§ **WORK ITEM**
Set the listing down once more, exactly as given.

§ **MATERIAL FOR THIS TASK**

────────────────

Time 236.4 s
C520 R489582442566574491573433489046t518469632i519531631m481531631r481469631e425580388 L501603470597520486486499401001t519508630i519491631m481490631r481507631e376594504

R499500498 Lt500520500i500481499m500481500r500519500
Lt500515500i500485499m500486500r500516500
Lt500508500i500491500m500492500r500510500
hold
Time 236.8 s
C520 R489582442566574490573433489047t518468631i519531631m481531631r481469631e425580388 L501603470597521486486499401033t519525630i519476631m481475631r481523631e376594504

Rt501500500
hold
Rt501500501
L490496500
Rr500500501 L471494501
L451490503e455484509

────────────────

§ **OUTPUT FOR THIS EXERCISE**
Time 236.4 s
C520 R489582442566574491573433489046t518469632i519531631m481531631r481469631e425580388 L501603470597520486486499401001t519508630i519491631m481490631r481507631e376594504

R499500498 Lt500520500i500481499m500481500r500519500
Lt500515500i500485499m500486500r500516500
Lt500508500i500491500m500492500r500510500
hold
Time 236.8 s
C520 R489582442566574490573433489047t518468631i519531631m481531631r481469631e425580388 L501603470597521486486499401033t519525630i519476631m481475631r481523631e376594504

Rt501500500
hold
Rt501500501
L490496500
Rr500500501 L471494501
L451490503e455484509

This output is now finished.